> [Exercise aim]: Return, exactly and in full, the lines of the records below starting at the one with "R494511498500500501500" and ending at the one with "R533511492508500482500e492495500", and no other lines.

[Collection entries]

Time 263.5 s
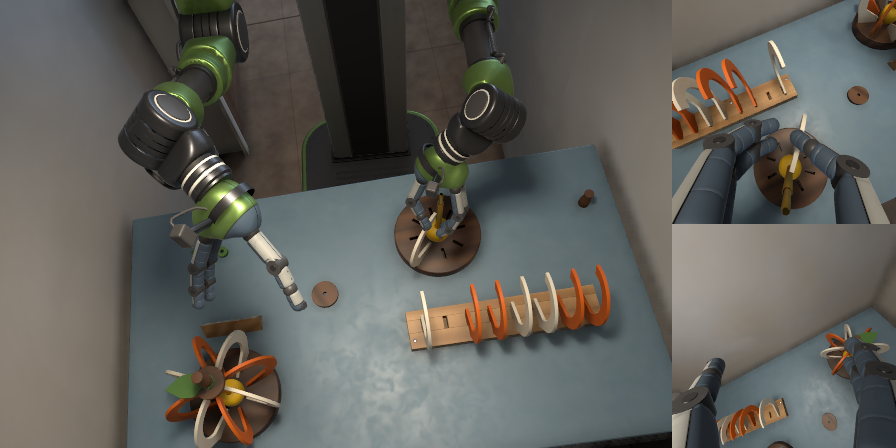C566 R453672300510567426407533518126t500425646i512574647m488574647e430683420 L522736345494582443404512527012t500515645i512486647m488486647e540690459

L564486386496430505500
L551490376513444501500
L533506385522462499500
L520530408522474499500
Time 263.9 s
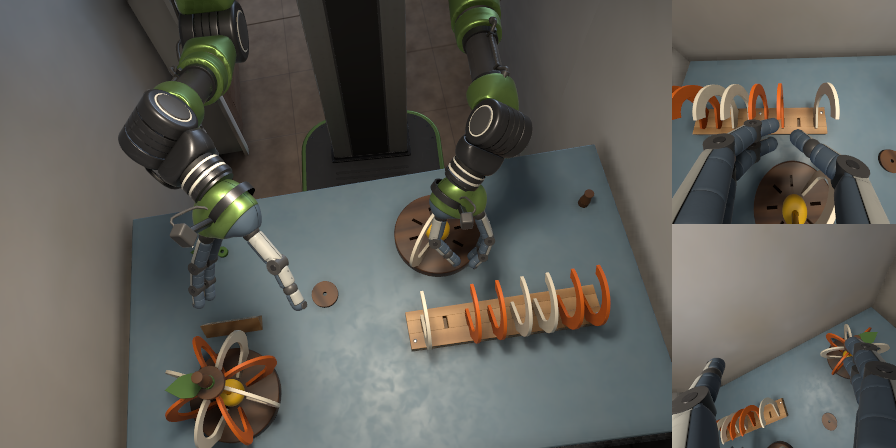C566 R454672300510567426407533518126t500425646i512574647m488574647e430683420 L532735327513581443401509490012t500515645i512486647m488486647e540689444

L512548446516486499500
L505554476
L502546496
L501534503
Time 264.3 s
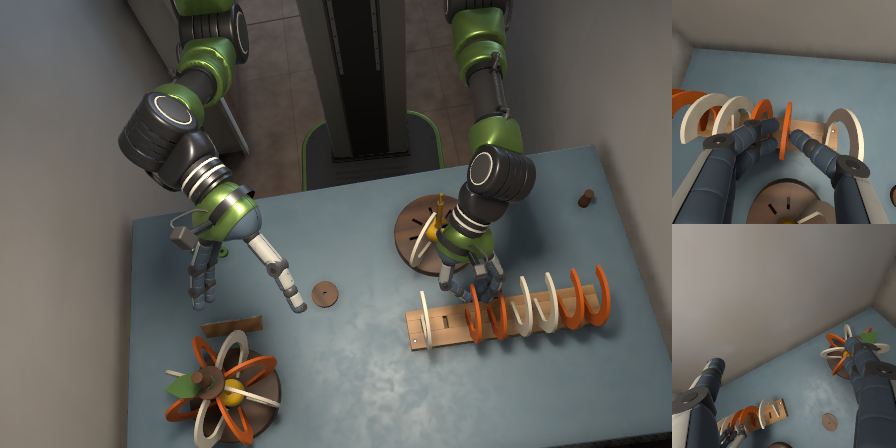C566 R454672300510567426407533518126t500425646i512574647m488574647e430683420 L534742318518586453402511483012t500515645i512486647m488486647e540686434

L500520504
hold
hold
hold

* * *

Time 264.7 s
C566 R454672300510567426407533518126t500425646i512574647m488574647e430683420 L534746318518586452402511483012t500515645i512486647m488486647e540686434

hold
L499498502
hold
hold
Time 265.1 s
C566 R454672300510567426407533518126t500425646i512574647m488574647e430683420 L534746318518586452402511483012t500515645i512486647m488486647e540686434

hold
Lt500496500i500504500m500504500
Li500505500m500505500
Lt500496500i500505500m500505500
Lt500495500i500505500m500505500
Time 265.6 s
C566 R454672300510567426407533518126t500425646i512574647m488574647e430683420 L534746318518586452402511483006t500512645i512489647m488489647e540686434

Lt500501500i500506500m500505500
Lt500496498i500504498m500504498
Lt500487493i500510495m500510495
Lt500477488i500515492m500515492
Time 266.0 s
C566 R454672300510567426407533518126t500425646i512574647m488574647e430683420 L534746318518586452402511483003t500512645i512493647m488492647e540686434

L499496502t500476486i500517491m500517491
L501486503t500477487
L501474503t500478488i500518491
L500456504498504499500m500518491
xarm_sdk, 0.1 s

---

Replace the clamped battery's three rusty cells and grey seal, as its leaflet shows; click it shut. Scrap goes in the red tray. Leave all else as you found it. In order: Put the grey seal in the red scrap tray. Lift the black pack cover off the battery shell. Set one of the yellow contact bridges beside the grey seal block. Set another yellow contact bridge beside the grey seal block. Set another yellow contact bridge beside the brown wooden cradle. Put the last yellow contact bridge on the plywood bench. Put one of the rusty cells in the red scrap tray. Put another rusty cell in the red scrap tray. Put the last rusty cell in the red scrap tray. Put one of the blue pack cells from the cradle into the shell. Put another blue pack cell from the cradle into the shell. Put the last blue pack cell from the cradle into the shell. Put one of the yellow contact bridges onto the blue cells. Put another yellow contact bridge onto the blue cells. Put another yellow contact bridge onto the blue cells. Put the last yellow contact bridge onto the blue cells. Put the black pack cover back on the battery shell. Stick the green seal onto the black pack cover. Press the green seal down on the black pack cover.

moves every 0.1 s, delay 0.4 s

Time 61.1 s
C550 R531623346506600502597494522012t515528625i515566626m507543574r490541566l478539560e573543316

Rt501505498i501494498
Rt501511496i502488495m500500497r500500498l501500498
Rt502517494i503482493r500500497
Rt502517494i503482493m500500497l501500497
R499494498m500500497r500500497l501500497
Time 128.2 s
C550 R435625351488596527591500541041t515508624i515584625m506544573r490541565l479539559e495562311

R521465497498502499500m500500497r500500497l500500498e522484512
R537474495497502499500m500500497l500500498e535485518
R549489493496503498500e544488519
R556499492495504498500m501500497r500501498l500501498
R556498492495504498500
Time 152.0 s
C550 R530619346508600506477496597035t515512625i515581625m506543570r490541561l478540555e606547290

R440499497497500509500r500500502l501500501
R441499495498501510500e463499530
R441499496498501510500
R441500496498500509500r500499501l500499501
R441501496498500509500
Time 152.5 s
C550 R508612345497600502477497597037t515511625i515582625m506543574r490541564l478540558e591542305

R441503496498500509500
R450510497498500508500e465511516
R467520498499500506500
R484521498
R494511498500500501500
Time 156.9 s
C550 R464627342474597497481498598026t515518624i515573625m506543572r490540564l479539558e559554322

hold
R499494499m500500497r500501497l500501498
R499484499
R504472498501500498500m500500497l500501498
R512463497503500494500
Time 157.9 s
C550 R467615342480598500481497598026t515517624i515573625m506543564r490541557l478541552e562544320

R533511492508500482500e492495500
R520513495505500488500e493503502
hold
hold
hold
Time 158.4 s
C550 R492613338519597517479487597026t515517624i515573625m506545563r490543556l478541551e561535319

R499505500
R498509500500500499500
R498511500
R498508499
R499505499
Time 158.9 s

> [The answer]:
R494511498500500501500
Time 156.9 s
C550 R464627342474597497481498598026t515518624i515573625m506543572r490540564l479539558e559554322

hold
R499494499m500500497r500501497l500501498
R499484499
R504472498501500498500m500500497l500501498
R512463497503500494500
Time 157.9 s
C550 R467615342480598500481497598026t515517624i515573625m506543564r490541557l478541552e562544320

R533511492508500482500e492495500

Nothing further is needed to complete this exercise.